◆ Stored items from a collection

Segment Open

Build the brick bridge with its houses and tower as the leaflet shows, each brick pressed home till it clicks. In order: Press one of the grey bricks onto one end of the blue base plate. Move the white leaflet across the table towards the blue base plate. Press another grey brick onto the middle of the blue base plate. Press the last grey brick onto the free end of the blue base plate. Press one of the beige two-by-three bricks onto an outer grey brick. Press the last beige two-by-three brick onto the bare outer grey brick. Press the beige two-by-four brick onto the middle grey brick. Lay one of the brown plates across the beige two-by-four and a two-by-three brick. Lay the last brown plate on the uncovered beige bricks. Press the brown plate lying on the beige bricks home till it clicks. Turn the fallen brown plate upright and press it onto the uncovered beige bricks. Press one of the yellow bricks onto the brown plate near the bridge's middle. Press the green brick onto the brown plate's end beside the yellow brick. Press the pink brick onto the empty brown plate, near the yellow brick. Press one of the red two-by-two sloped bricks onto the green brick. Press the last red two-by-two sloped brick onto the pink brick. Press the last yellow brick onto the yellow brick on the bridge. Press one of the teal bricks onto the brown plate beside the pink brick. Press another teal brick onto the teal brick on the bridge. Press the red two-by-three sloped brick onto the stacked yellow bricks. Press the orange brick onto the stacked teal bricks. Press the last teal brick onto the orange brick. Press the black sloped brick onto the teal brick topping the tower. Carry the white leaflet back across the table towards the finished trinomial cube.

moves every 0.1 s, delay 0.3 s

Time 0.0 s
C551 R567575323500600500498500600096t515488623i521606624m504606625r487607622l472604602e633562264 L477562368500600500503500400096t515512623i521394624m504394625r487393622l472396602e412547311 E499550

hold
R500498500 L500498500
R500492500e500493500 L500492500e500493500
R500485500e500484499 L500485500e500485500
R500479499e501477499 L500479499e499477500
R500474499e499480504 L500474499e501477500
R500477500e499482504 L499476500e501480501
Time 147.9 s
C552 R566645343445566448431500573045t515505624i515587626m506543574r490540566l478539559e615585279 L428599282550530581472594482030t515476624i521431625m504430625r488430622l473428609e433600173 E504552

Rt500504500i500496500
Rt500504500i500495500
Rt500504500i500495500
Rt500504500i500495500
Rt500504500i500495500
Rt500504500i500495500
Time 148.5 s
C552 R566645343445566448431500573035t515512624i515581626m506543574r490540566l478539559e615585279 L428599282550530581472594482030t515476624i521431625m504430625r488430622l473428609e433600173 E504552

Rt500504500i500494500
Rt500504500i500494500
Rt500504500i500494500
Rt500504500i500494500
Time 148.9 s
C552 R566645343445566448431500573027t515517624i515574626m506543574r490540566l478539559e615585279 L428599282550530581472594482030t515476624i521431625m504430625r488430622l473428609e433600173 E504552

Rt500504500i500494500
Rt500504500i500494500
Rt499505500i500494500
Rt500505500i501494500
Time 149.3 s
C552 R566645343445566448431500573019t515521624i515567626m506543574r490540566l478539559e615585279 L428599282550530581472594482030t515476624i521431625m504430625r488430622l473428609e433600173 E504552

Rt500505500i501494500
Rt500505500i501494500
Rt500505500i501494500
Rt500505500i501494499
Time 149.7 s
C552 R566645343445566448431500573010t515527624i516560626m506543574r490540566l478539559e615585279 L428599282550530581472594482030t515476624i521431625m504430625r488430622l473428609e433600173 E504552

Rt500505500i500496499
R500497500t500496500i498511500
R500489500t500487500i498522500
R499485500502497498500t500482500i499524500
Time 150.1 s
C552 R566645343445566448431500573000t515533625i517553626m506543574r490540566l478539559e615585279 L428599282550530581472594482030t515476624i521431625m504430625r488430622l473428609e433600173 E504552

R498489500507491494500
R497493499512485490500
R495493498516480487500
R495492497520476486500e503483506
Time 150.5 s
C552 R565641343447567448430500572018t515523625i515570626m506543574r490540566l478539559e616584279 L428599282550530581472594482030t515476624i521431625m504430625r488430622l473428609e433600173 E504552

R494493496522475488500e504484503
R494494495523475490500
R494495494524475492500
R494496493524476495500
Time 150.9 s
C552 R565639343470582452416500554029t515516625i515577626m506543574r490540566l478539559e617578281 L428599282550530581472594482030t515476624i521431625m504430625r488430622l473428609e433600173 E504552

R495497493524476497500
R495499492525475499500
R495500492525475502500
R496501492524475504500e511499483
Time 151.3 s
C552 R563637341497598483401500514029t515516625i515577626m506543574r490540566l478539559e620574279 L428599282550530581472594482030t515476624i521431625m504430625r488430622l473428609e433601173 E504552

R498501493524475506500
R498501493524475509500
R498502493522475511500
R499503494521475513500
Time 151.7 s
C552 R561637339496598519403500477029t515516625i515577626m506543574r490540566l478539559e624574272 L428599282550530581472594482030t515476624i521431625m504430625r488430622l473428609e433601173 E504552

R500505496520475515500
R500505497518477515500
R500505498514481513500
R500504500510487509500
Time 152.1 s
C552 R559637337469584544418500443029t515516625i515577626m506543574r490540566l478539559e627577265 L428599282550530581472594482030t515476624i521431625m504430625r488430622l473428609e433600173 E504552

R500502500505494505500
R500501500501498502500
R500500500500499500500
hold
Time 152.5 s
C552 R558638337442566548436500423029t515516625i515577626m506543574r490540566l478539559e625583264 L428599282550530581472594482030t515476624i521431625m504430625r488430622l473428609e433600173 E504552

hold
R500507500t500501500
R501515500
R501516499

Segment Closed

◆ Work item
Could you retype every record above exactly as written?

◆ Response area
Build the brick bridge with its houses and tower as the leaflet shows, each brick pressed home till it clicks. In order: Press one of the grey bricks onto one end of the blue base plate. Move the white leaflet across the table towards the blue base plate. Press another grey brick onto the middle of the blue base plate. Press the last grey brick onto the free end of the blue base plate. Press one of the beige two-by-three bricks onto an outer grey brick. Press the last beige two-by-three brick onto the bare outer grey brick. Press the beige two-by-four brick onto the middle grey brick. Lay one of the brown plates across the beige two-by-four and a two-by-three brick. Lay the last brown plate on the uncovered beige bricks. Press the brown plate lying on the beige bricks home till it clicks. Turn the fallen brown plate upright and press it onto the uncovered beige bricks. Press one of the yellow bricks onto the brown plate near the bridge's middle. Press the green brick onto the brown plate's end beside the yellow brick. Press the pink brick onto the empty brown plate, near the yellow brick. Press one of the red two-by-two sloped bricks onto the green brick. Press the last red two-by-two sloped brick onto the pink brick. Press the last yellow brick onto the yellow brick on the bridge. Press one of the teal bricks onto the brown plate beside the pink brick. Press another teal brick onto the teal brick on the bridge. Press the red two-by-three sloped brick onto the stacked yellow bricks. Press the orange brick onto the stacked teal bricks. Press the last teal brick onto the orange brick. Press the black sloped brick onto the teal brick topping the tower. Carry the white leaflet back across the table towards the finished trinomial cube.

moves every 0.1 s, delay 0.3 s

Time 0.0 s
C551 R567575323500600500498500600096t515488623i521606624m504606625r487607622l472604602e633562264 L477562368500600500503500400096t515512623i521394624m504394625r487393622l472396602e412547311 E499550

hold
R500498500 L500498500
R500492500e500493500 L500492500e500493500
R500485500e500484499 L500485500e500485500
R500479499e501477499 L500479499e499477500
R500474499e499480504 L500474499e501477500
R500477500e499482504 L499476500e501480501
Time 147.9 s
C552 R566645343445566448431500573045t515505624i515587626m506543574r490540566l478539559e615585279 L428599282550530581472594482030t515476624i521431625m504430625r488430622l473428609e433600173 E504552

Rt500504500i500496500
Rt500504500i500495500
Rt500504500i500495500
Rt500504500i500495500
Rt500504500i500495500
Rt500504500i500495500
Time 148.5 s
C552 R566645343445566448431500573035t515512624i515581626m506543574r490540566l478539559e615585279 L428599282550530581472594482030t515476624i521431625m504430625r488430622l473428609e433600173 E504552

Rt500504500i500494500
Rt500504500i500494500
Rt500504500i500494500
Rt500504500i500494500
Time 148.9 s
C552 R566645343445566448431500573027t515517624i515574626m506543574r490540566l478539559e615585279 L428599282550530581472594482030t515476624i521431625m504430625r488430622l473428609e433600173 E504552

Rt500504500i500494500
Rt500504500i500494500
Rt499505500i500494500
Rt500505500i501494500
Time 149.3 s
C552 R566645343445566448431500573019t515521624i515567626m506543574r490540566l478539559e615585279 L428599282550530581472594482030t515476624i521431625m504430625r488430622l473428609e433600173 E504552

Rt500505500i501494500
Rt500505500i501494500
Rt500505500i501494500
Rt500505500i501494499
Time 149.7 s
C552 R566645343445566448431500573010t515527624i516560626m506543574r490540566l478539559e615585279 L428599282550530581472594482030t515476624i521431625m504430625r488430622l473428609e433600173 E504552

Rt500505500i500496499
R500497500t500496500i498511500
R500489500t500487500i498522500
R499485500502497498500t500482500i499524500
Time 150.1 s
C552 R566645343445566448431500573000t515533625i517553626m506543574r490540566l478539559e615585279 L428599282550530581472594482030t515476624i521431625m504430625r488430622l473428609e433600173 E504552

R498489500507491494500
R497493499512485490500
R495493498516480487500
R495492497520476486500e503483506
Time 150.5 s
C552 R565641343447567448430500572018t515523625i515570626m506543574r490540566l478539559e616584279 L428599282550530581472594482030t515476624i521431625m504430625r488430622l473428609e433600173 E504552

R494493496522475488500e504484503
R494494495523475490500
R494495494524475492500
R494496493524476495500
Time 150.9 s
C552 R565639343470582452416500554029t515516625i515577626m506543574r490540566l478539559e617578281 L428599282550530581472594482030t515476624i521431625m504430625r488430622l473428609e433600173 E504552

R495497493524476497500
R495499492525475499500
R495500492525475502500
R496501492524475504500e511499483
Time 151.3 s
C552 R563637341497598483401500514029t515516625i515577626m506543574r490540566l478539559e620574279 L428599282550530581472594482030t515476624i521431625m504430625r488430622l473428609e433601173 E504552

R498501493524475506500
R498501493524475509500
R498502493522475511500
R499503494521475513500
Time 151.7 s
C552 R561637339496598519403500477029t515516625i515577626m506543574r490540566l478539559e624574272 L428599282550530581472594482030t515476624i521431625m504430625r488430622l473428609e433601173 E504552

R500505496520475515500
R500505497518477515500
R500505498514481513500
R500504500510487509500
Time 152.1 s
C552 R559637337469584544418500443029t515516625i515577626m506543574r490540566l478539559e627577265 L428599282550530581472594482030t515476624i521431625m504430625r488430622l473428609e433600173 E504552

R500502500505494505500
R500501500501498502500
R500500500500499500500
hold
Time 152.5 s
C552 R558638337442566548436500423029t515516625i515577626m506543574r490540566l478539559e625583264 L428599282550530581472594482030t515476624i521431625m504430625r488430622l473428609e433600173 E504552

hold
R500507500t500501500
R501515500
R501516499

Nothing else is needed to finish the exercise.